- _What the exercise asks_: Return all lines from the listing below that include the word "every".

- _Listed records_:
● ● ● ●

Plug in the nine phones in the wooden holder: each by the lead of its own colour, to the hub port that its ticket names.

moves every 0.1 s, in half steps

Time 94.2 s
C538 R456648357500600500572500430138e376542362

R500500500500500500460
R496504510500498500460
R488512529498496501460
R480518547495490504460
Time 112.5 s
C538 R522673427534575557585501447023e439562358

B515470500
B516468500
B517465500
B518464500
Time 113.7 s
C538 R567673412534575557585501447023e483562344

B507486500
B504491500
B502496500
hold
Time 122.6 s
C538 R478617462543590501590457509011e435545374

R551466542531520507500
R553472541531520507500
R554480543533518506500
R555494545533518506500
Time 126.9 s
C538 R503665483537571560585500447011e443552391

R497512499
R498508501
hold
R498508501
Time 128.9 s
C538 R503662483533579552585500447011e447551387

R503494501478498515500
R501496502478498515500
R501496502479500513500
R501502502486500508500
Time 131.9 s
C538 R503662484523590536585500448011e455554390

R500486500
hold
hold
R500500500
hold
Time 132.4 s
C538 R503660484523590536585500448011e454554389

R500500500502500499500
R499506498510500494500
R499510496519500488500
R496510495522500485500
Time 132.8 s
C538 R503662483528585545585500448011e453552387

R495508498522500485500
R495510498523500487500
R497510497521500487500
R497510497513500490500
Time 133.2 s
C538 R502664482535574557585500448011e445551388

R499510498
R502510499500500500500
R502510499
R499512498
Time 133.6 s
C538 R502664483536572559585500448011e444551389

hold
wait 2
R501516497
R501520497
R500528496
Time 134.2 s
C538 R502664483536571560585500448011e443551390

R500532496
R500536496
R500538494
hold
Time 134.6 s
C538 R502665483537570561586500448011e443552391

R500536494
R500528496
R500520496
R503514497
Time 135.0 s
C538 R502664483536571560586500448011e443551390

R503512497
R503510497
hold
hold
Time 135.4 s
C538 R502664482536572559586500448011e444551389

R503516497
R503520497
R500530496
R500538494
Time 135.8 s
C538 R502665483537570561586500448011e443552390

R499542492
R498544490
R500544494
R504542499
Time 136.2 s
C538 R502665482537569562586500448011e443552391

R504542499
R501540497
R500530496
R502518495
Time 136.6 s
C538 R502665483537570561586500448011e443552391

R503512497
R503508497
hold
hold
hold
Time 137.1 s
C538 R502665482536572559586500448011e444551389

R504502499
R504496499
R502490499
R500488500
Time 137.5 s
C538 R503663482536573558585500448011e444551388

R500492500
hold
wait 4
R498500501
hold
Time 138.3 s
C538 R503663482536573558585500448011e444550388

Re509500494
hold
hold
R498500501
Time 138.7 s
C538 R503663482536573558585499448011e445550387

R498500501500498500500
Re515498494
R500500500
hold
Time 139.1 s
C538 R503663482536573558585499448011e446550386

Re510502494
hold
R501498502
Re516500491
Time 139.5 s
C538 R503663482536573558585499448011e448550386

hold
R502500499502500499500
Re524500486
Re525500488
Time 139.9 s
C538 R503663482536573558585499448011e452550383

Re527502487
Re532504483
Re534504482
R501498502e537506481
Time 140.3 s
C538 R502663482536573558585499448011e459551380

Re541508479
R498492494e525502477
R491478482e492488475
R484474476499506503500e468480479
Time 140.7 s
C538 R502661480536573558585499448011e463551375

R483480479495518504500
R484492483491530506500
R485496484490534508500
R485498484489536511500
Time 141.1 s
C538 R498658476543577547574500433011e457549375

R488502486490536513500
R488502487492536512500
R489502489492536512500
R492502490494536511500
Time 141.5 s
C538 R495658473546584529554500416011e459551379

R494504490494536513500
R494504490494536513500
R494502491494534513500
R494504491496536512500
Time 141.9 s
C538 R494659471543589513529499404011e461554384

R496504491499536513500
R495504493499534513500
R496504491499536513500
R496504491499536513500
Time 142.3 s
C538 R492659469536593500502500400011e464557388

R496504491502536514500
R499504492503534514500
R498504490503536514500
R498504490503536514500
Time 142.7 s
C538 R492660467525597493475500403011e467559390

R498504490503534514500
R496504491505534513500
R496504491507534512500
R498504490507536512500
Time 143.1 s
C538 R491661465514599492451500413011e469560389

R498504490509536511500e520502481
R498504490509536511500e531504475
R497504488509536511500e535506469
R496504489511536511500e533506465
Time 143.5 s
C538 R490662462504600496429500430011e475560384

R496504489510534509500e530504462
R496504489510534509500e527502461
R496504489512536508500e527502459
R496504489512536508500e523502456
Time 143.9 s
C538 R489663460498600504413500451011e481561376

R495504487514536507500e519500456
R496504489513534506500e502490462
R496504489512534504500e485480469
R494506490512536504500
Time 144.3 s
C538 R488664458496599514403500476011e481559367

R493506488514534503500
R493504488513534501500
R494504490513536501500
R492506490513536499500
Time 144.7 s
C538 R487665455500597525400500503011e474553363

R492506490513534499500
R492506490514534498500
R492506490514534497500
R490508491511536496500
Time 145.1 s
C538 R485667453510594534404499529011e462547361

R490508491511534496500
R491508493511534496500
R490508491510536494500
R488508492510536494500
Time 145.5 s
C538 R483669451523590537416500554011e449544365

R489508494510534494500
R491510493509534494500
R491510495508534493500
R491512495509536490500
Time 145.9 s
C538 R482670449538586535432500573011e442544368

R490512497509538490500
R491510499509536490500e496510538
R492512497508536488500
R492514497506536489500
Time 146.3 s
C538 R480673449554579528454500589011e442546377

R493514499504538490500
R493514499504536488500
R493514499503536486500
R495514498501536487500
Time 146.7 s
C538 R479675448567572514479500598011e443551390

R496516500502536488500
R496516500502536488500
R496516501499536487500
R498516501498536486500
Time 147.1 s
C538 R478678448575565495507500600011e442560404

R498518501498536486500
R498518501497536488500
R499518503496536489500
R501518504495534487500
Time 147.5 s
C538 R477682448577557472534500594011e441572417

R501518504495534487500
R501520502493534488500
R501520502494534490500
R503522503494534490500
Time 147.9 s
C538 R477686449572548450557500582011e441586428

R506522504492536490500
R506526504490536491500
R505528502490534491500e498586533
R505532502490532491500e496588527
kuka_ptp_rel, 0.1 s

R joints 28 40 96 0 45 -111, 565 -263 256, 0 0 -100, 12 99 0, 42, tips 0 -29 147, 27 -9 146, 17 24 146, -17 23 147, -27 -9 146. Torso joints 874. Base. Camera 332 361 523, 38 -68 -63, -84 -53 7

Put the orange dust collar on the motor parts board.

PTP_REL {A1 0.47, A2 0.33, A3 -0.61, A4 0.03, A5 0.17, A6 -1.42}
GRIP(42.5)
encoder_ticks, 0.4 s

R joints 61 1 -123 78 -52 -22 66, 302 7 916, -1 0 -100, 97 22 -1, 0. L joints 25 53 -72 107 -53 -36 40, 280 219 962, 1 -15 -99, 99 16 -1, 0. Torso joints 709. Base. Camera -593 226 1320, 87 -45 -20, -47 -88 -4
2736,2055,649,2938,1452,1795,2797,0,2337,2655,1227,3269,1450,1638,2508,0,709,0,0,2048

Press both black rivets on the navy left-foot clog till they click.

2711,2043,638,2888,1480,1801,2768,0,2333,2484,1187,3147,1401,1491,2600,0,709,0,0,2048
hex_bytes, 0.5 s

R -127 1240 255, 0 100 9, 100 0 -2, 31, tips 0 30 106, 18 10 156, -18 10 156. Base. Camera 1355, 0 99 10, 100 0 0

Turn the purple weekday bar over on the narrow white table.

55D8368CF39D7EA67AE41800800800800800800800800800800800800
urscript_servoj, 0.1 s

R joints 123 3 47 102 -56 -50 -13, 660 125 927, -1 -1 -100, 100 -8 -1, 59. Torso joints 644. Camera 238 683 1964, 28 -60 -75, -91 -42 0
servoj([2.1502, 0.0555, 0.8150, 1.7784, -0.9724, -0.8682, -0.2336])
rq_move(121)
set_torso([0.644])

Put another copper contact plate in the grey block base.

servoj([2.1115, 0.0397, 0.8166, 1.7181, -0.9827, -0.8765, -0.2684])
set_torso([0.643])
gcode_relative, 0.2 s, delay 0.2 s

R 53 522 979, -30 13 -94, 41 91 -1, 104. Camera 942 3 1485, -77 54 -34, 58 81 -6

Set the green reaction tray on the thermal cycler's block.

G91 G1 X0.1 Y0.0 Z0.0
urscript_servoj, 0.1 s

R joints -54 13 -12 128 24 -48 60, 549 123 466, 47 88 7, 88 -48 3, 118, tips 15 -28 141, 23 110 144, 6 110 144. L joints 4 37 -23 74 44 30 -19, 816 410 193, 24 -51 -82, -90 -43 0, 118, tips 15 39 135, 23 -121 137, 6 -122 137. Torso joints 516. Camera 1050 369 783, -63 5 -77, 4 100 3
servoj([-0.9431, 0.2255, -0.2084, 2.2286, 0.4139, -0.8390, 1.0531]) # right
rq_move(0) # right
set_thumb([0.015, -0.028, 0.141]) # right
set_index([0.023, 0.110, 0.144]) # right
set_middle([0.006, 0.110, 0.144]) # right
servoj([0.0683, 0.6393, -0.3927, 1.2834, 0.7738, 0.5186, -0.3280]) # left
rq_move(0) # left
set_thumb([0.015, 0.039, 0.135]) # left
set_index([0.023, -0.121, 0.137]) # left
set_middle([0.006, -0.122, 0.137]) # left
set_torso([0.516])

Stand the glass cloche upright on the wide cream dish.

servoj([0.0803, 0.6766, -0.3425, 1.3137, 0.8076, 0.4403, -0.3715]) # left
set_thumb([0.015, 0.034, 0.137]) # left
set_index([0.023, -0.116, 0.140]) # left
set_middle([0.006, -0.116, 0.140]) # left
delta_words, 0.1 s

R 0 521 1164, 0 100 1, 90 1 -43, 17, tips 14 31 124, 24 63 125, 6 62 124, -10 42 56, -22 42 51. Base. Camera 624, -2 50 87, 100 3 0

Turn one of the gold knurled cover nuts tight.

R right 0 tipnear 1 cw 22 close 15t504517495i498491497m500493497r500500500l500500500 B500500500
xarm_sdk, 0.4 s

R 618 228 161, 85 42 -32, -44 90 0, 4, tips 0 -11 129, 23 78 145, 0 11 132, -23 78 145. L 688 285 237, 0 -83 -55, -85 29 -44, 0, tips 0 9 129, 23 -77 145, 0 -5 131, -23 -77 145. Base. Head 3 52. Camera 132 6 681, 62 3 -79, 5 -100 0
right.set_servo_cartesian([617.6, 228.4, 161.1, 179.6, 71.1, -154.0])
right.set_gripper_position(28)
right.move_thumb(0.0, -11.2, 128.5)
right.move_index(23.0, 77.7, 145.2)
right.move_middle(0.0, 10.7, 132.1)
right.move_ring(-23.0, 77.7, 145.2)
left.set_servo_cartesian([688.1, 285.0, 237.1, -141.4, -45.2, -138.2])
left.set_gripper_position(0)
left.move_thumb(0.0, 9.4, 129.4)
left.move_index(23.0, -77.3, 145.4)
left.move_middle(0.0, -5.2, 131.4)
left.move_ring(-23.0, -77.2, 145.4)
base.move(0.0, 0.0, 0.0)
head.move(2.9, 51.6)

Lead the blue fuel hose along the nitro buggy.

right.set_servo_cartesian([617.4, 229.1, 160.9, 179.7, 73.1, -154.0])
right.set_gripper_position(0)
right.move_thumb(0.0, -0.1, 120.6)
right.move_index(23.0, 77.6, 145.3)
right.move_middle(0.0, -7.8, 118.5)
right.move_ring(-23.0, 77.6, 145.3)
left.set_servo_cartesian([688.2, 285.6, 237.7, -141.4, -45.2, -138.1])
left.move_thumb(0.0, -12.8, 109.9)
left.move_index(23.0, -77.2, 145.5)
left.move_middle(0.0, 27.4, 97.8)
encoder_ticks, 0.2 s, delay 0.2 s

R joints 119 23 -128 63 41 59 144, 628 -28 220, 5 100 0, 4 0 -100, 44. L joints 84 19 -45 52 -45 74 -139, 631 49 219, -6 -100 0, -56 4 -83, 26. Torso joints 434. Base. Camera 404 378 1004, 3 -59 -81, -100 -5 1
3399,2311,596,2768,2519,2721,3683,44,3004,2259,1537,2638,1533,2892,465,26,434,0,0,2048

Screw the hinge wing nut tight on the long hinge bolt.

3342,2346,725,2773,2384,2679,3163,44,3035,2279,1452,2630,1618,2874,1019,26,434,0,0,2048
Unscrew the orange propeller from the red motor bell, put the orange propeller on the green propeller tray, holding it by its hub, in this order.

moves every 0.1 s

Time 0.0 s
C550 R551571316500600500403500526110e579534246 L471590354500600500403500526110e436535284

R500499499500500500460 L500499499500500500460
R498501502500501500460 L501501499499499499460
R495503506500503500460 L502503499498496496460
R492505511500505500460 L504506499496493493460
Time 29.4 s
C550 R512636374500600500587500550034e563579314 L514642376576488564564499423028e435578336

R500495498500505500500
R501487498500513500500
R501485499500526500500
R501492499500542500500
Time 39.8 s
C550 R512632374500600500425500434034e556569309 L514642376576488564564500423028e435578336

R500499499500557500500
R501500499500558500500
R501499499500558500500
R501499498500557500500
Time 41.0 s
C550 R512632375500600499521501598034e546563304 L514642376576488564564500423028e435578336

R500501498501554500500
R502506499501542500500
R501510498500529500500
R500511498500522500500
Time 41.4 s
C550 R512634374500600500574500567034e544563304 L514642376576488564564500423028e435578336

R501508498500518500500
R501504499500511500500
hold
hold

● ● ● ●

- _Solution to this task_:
moves every 0.1 s, in half steps
moves every 0.1 s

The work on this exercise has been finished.